Blackstone states that

it is an established rule to abide by former precedents, where the same points come again in litigation; as well to keep the scale of justice even and steady, and not liable to waver with every new judge's opinion; as also because the law in that case being solemnly declared and determined, what before was uncertain, and perhaps indifferent, is now become a permanent rule, which it is not in the breast of any subsequent judge to alter or vary from, according to his private sentiments: he being sworn to determine, not according to his own private judgment, but according to the known laws and customs of the land; not delegated to pronounce a new law, but to maintain and expound the old one.

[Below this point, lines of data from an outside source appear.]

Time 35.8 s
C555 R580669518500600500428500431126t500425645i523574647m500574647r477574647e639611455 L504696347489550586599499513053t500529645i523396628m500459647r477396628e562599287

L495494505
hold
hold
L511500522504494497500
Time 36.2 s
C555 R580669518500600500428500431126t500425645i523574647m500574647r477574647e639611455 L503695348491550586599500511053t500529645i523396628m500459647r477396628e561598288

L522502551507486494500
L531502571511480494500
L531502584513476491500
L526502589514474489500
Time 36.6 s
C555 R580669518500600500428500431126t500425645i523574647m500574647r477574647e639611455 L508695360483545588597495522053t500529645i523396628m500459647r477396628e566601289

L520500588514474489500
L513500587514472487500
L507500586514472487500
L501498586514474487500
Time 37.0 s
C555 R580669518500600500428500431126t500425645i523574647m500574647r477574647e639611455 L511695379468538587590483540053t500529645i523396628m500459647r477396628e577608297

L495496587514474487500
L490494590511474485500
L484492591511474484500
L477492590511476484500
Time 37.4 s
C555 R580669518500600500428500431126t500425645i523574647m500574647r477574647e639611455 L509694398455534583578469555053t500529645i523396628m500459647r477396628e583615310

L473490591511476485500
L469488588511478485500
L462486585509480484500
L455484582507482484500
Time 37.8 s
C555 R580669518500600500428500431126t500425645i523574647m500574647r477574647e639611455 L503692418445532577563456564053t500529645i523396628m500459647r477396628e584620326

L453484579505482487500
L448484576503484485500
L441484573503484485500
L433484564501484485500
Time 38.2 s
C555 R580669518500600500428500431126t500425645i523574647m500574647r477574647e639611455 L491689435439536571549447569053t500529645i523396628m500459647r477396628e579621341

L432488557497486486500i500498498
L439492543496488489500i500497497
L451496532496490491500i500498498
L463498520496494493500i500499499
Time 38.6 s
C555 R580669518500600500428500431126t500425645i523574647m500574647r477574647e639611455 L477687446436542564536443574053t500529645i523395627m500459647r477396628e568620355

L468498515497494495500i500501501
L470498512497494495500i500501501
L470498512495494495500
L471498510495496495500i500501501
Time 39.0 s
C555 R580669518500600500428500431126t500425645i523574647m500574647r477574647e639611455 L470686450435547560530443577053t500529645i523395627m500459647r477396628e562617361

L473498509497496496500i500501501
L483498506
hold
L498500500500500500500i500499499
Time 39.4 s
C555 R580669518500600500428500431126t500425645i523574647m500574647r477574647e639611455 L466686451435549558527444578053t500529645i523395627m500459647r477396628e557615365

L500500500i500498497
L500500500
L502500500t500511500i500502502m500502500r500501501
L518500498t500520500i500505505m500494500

It is assumed that judges competently perceive what the law is, and that the law is a non-contradictory whole. It would therefore be a contradiction to flout a prior decision, unless of course the earlier decision was clearly in error. Yet, Blackstone notes that

this rule admits of exception, where the former determination is most evidently contrary to reason; much more if it be contrary to the divine law. But even in such cases the subsequent judges do not pretend to make a new law, but to vindicate the old one from misrepresentation. For if it be found that the former decision is manifestly absurd or unjust, it is declared, not that such a sentence was bad law, but that it was not law; that is, that it is not the established custom of the realm, as has been erroneously determined.

For an extended treatment of precedent and stare decisis, see Duxbury (2008) The nature and authority of precedent.